The modern campus activist, by contrast, offers a far more pathetic and revealing credo: “I disapprove of what you say, and therefore your right to say it is nullified by my discomfort.”

This inversion of fundamental American principles represents a catastrophic retreat from the responsibilities of citizenship in a free society, trading the arduous defense of a universal liberty for the cheap and fleeting thrill of a local victory in silencing a foe.

They have replaced Voltaire’s defiant courage with the petulance of a child who covers its ears and screams to drown out a disagreeable truth.

True revolutionaries fought with staggering courage to enter the public square and make their voices heard, not to padlock the gates behind them.

The current temper is one of profound illiberalism, a coddled and arrogant conviction that one’s own certitude is so impeccable that no challenge to it deserves oxygen.

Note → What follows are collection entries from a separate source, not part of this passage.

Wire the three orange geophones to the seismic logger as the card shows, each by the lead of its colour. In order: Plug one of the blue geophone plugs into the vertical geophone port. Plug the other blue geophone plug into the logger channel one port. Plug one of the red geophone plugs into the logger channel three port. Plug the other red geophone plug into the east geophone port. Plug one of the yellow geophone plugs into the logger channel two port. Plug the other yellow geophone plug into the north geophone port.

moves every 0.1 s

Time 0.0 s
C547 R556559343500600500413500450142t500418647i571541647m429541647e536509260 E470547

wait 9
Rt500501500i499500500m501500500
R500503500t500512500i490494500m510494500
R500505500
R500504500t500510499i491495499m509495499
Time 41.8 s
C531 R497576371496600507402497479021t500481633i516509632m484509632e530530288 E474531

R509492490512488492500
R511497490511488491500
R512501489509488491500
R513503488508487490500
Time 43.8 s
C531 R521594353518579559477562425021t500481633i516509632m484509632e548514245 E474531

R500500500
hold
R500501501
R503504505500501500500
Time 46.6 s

In the 1960s, students fought for the right to protest, their free speech a defiant roar against the Vietnam War. Today, on those same campuses, many of the loudest student voices demand protection from speech itself, treating opposing views as a form of violence. How did the torchbearers of free expression become its censors?

To understand this profound shift, we must examine our history and our values.

Clark Kerr, who shaped the modern University of California, declared that the university’s mission is not “to make ideas safe for students, but to make students safe for ideas.”

This is the essential, difficult work of education: to trust students with the perilous freedom of judgment, believing that exposure to competing truths, not insulation from them, is what ultimately fortifies both a mind and a democracy.

Today’s college students have failed to learn or forgotten that freedom of speech is indivisible; the power to silence your opponent today is the precedent that allows them to silence you tomorrow.

They are, in effect, sawing at the branch upon which they themselves sit, all while preening with the moral vanity of those who believe history will thank them for their intolerance.

It is a sorry spectacle, this retreat from the difficult demands of liberty into the swaddling clothes of dogma, and it suggests a nation forgetting that its strength was never in its unanimity, but in its unflinching, chaotic, and ultimately triumphant capacity to argue.